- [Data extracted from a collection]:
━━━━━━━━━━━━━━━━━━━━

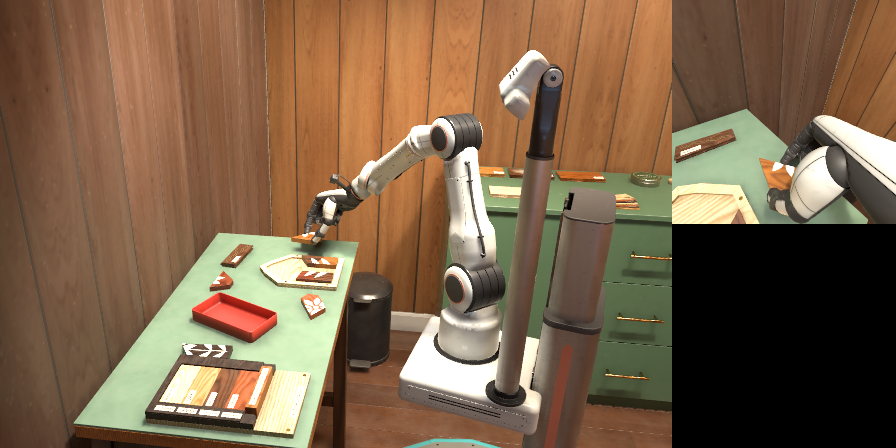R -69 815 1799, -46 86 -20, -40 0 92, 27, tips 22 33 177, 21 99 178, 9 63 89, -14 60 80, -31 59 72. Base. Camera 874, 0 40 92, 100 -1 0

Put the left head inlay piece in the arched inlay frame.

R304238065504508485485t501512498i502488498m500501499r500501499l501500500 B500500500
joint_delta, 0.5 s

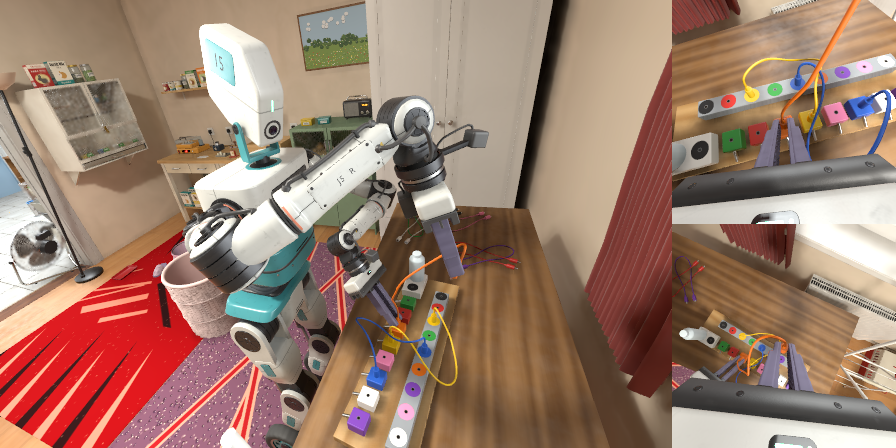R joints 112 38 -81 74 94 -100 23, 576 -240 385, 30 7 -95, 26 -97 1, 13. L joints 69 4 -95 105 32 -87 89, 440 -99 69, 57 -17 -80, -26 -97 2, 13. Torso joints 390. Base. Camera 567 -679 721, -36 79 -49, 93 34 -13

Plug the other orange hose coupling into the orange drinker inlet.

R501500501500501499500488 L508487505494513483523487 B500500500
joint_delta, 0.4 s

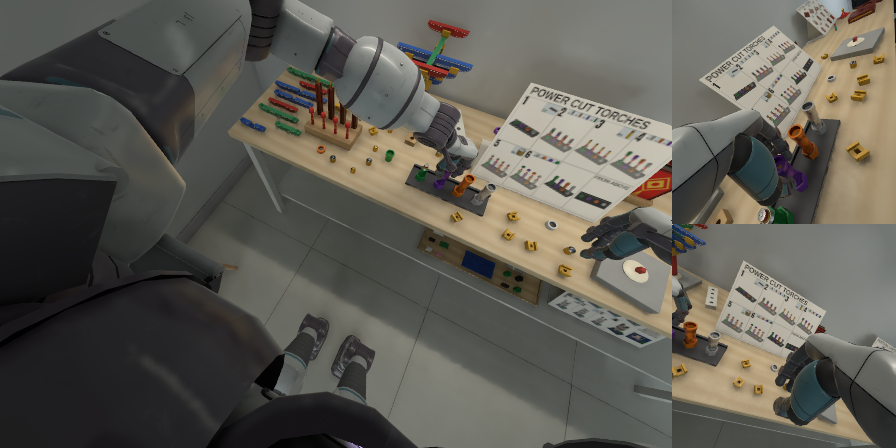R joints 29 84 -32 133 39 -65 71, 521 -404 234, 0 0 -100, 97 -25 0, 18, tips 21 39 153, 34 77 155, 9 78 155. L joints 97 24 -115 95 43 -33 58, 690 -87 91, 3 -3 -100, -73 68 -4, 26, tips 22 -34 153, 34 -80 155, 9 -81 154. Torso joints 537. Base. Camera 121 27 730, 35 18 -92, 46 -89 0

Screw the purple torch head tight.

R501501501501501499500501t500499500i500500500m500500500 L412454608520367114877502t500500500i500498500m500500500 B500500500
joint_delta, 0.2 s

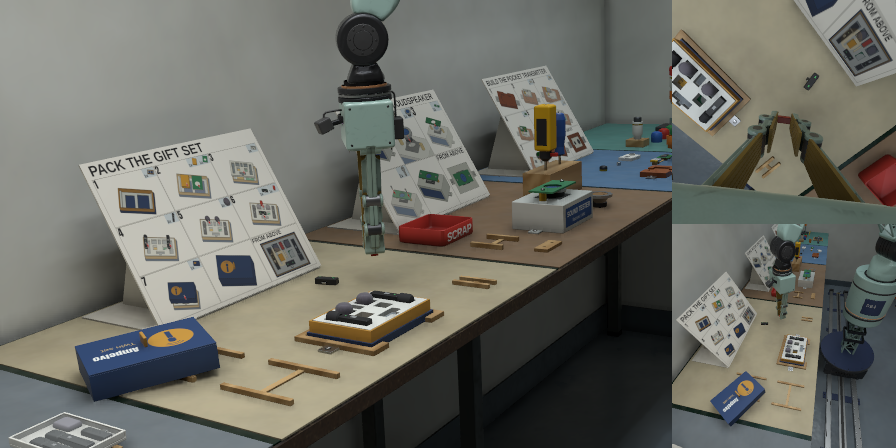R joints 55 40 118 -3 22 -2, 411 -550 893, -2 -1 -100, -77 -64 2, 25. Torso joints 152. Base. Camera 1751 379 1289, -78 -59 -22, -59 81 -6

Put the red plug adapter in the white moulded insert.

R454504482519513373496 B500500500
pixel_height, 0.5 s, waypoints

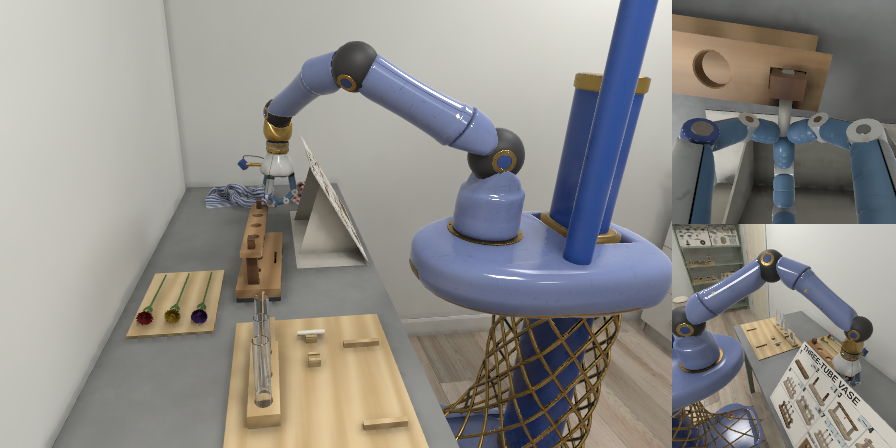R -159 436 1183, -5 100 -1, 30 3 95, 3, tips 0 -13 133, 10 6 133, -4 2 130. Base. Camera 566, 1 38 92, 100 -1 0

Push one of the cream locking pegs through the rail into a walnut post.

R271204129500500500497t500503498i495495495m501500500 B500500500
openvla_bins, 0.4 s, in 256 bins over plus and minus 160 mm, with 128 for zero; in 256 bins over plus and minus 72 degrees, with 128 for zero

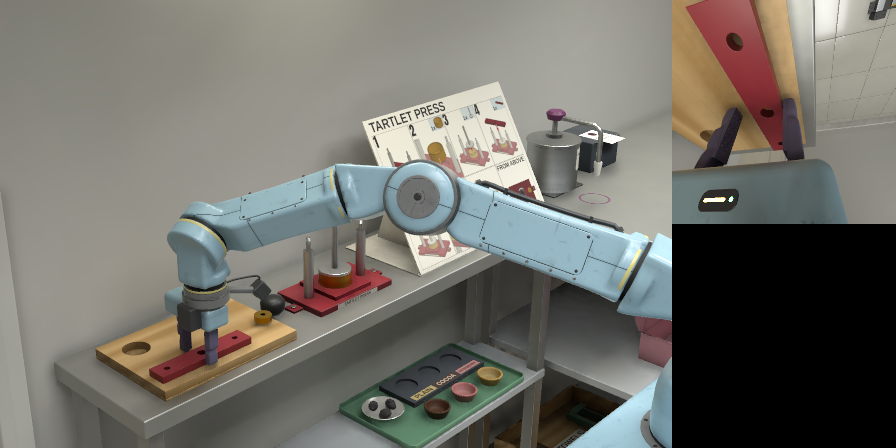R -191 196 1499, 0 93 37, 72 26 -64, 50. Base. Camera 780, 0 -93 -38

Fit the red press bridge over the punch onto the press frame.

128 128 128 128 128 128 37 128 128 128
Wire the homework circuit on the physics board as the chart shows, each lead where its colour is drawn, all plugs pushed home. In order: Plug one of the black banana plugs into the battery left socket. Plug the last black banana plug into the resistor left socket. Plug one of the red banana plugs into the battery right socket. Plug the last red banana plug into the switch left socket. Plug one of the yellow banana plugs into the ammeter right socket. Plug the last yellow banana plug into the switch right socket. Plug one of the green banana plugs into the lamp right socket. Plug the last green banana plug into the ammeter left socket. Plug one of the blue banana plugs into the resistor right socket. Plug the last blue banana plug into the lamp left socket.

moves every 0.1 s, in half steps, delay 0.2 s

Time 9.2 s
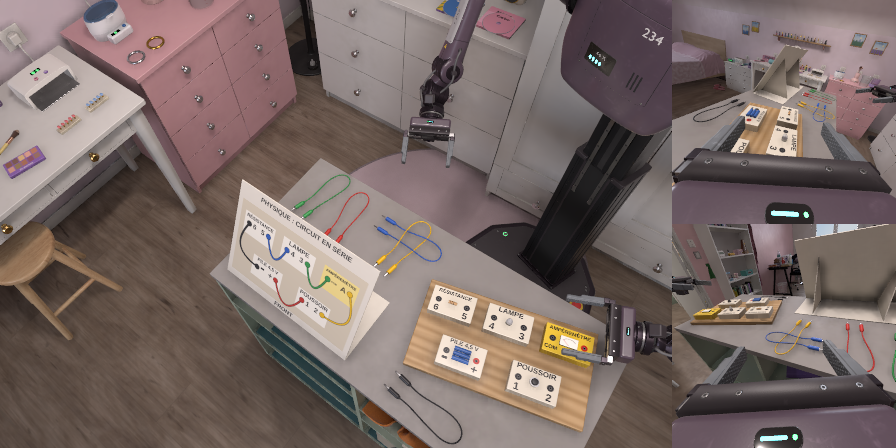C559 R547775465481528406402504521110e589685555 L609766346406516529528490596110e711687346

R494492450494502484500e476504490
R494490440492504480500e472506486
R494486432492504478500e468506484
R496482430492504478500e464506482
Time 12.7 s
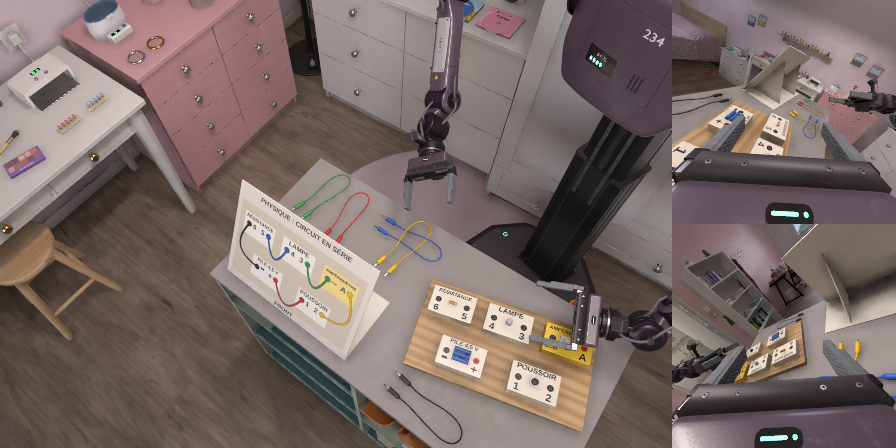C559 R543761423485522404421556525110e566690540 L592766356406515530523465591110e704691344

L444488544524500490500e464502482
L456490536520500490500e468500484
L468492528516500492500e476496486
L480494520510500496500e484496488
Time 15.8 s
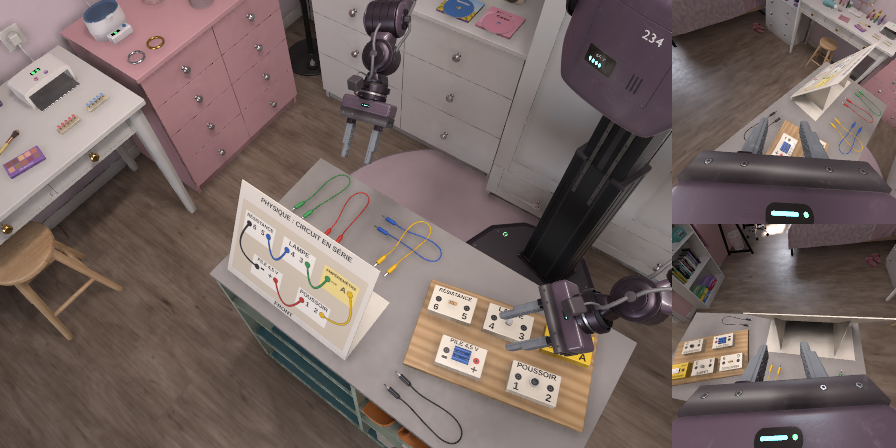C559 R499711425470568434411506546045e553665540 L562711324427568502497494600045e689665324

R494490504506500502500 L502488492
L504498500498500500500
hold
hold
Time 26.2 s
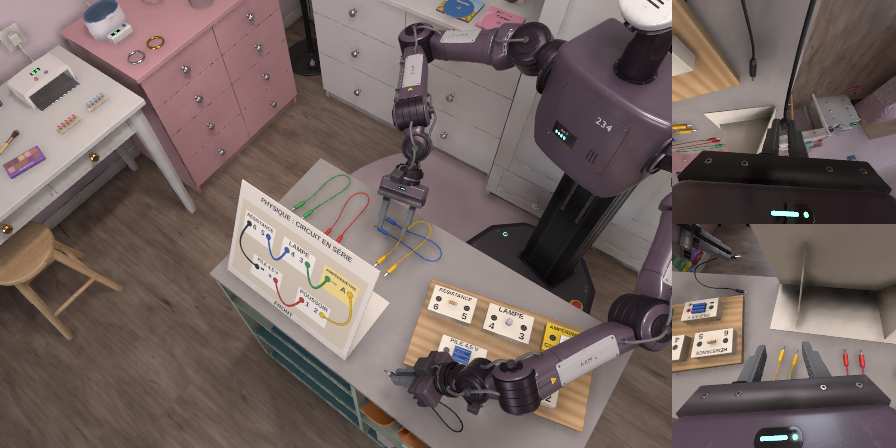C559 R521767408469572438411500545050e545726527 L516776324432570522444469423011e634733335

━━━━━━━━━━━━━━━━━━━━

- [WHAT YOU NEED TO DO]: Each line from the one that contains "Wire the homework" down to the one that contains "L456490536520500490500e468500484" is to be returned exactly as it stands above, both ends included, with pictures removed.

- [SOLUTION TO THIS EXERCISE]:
Wire the homework circuit on the physics board as the chart shows, each lead where its colour is drawn, all plugs pushed home. In order: Plug one of the black banana plugs into the battery left socket. Plug the last black banana plug into the resistor left socket. Plug one of the red banana plugs into the battery right socket. Plug the last red banana plug into the switch left socket. Plug one of the yellow banana plugs into the ammeter right socket. Plug the last yellow banana plug into the switch right socket. Plug one of the green banana plugs into the lamp right socket. Plug the last green banana plug into the ammeter left socket. Plug one of the blue banana plugs into the resistor right socket. Plug the last blue banana plug into the lamp left socket.

moves every 0.1 s, in half steps, delay 0.2 s

Time 9.2 s
C559 R547775465481528406402504521110e589685555 L609766346406516529528490596110e711687346

R494492450494502484500e476504490
R494490440492504480500e472506486
R494486432492504478500e468506484
R496482430492504478500e464506482
Time 12.7 s
C559 R543761423485522404421556525110e566690540 L592766356406515530523465591110e704691344

L444488544524500490500e464502482
L456490536520500490500e468500484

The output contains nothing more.